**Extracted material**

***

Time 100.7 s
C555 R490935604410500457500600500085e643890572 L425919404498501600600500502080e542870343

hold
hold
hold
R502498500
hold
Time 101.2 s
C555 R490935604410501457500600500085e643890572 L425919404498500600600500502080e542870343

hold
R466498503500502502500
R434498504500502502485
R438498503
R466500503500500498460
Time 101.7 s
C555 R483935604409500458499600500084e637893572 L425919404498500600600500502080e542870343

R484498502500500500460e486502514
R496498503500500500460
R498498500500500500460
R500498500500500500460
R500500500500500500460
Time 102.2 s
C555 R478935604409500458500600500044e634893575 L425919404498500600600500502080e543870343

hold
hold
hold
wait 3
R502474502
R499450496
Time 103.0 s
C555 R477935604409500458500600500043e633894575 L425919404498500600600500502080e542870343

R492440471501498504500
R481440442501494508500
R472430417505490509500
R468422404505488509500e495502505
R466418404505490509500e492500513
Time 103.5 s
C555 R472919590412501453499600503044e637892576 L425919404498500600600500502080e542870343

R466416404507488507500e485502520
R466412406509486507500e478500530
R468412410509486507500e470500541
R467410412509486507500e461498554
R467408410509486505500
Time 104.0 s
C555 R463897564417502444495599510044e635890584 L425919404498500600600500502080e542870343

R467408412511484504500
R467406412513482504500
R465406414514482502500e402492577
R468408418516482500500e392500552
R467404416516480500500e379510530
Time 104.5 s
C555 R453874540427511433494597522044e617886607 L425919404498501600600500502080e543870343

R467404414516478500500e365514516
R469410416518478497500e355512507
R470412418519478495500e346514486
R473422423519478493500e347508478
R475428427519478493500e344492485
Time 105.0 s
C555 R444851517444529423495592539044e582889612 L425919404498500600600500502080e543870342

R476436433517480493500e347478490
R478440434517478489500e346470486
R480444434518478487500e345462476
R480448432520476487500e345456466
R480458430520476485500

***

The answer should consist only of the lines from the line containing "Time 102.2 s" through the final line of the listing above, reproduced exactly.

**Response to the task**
Time 102.2 s
C555 R478935604409500458500600500044e634893575 L425919404498500600600500502080e543870343

hold
hold
hold
wait 3
R502474502
R499450496
Time 103.0 s
C555 R477935604409500458500600500043e633894575 L425919404498500600600500502080e542870343

R492440471501498504500
R481440442501494508500
R472430417505490509500
R468422404505488509500e495502505
R466418404505490509500e492500513
Time 103.5 s
C555 R472919590412501453499600503044e637892576 L425919404498500600600500502080e542870343

R466416404507488507500e485502520
R466412406509486507500e478500530
R468412410509486507500e470500541
R467410412509486507500e461498554
R467408410509486505500
Time 104.0 s
C555 R463897564417502444495599510044e635890584 L425919404498500600600500502080e542870343

R467408412511484504500
R467406412513482504500
R465406414514482502500e402492577
R468408418516482500500e392500552
R467404416516480500500e379510530
Time 104.5 s
C555 R453874540427511433494597522044e617886607 L425919404498501600600500502080e543870343

R467404414516478500500e365514516
R469410416518478497500e355512507
R470412418519478495500e346514486
R473422423519478493500e347508478
R475428427519478493500e344492485
Time 105.0 s
C555 R444851517444529423495592539044e582889612 L425919404498500600600500502080e543870342

R476436433517480493500e347478490
R478440434517478489500e346470486
R480444434518478487500e345462476
R480448432520476487500e345456466
R480458430520476485500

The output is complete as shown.